Both trials enrolled close to a hundred patients. One trial had a slightly higher overall response rate than we would typically see in mantle cell lymphoma, closer to 80% with accompanied response rate closer to 60%. That was primarily a trial that was done in China.

In another clinical trial that was international, led by Constantine Tam from Australia, the complete response rate was a little bit lower.

When you put all of these things together, you see that overall and complete response rates that are certainly promising, potentially a little bit better than we've seen with ibrutinib or acalabrutinib.

I'm not prepared to say that any one of those drugs is better than any of the others in cross comparison, across clinical trials. That's always a little bit dangerous. But it is clear that BTK is a valid target in mantle cell lymphoma and this drug does that.

In terms of that safety profile, patients in both clinical trials had generally tolerated the medication pretty well. The adverse event profile was consistent with what we've seen with other Bruton's tyrosine kinase inhibitors.

Specifically, there's some neutropenia, some thrombocytopenia. Both of those are relatively mild. There were some patients who developed infections. That can be the result of certainly BTK inhibition, potentially. But also, mantle cell lymphoma and prior therapy for mantle cell lymphoma I'm sure play a role there.

In almost all BTK inhibitor trials, we see some diarrhea, some rash, some bruising. Again, those were present in the zanubrutinib trial.

So far, we don't see major bleeding or atrial fibrillation in a significant way. That may be because there's less of those with this drug.

It may also be because too few patients have been treated and follow‑up has not been sufficiently long enough, so that patients who have been exposed to it for a long enough period of time develop those adverse events in a clinically meaningful way.

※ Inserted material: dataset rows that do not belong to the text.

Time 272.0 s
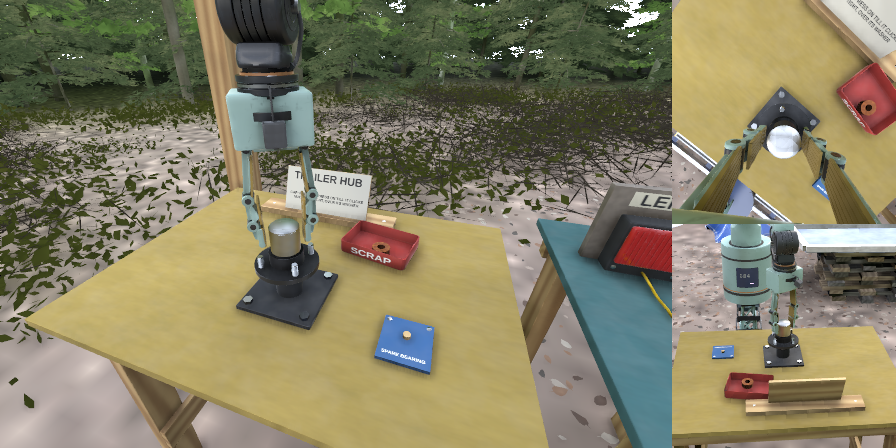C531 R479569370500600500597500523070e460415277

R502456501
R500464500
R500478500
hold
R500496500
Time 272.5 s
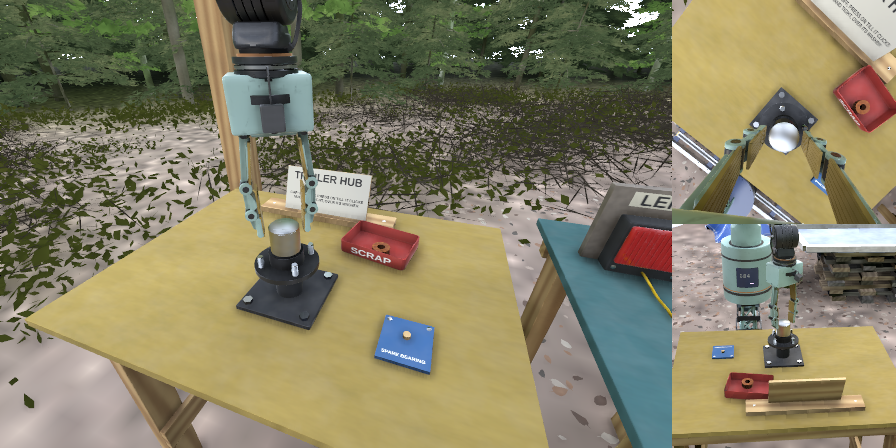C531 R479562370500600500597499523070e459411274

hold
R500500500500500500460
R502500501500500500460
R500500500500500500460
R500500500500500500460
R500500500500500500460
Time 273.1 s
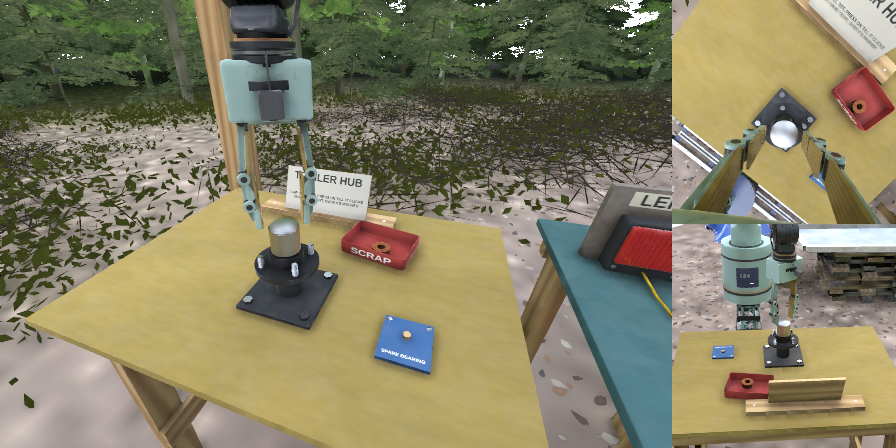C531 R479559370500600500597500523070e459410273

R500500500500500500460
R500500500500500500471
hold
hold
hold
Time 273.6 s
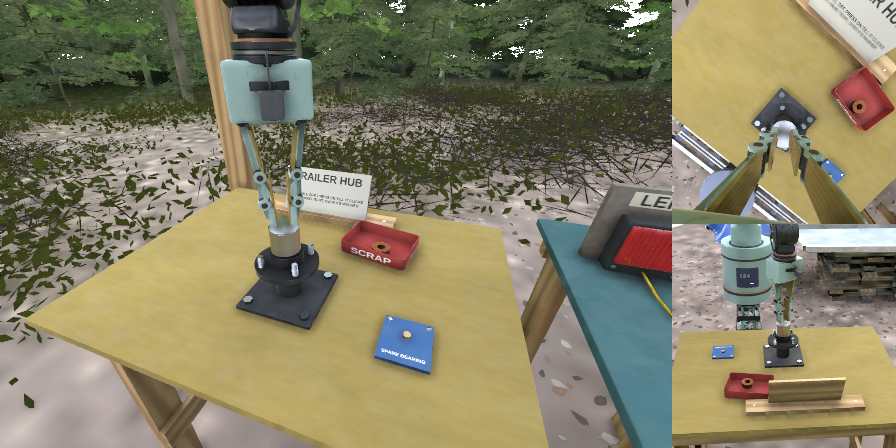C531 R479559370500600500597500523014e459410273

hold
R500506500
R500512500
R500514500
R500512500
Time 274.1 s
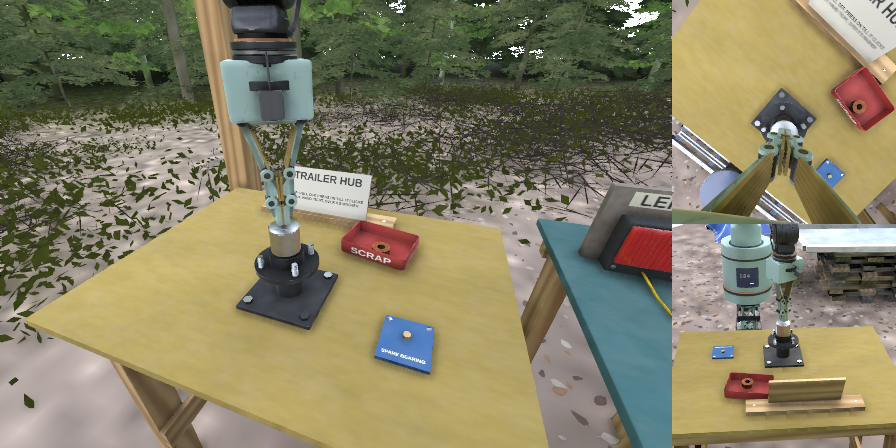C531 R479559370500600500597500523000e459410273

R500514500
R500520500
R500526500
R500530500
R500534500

The same thing goes for discontinuation for adverse events. In that, I think we tend to see more of those in patients who are on the drugs for long periods of time, like in CLL and Waldenström's macroglobulinemia. It may be a little bit early to comment on that from this clinical trial.

In summary, I think it's great that we have another BTK inhibitor for patients who have mantle cell lymphoma. All of these drugs have some differences in pharmacology. All of these drugs are clearly active. All of these drugs are pretty well‑tolerated. The more options we have available for people with mantle cell lymphoma, the better.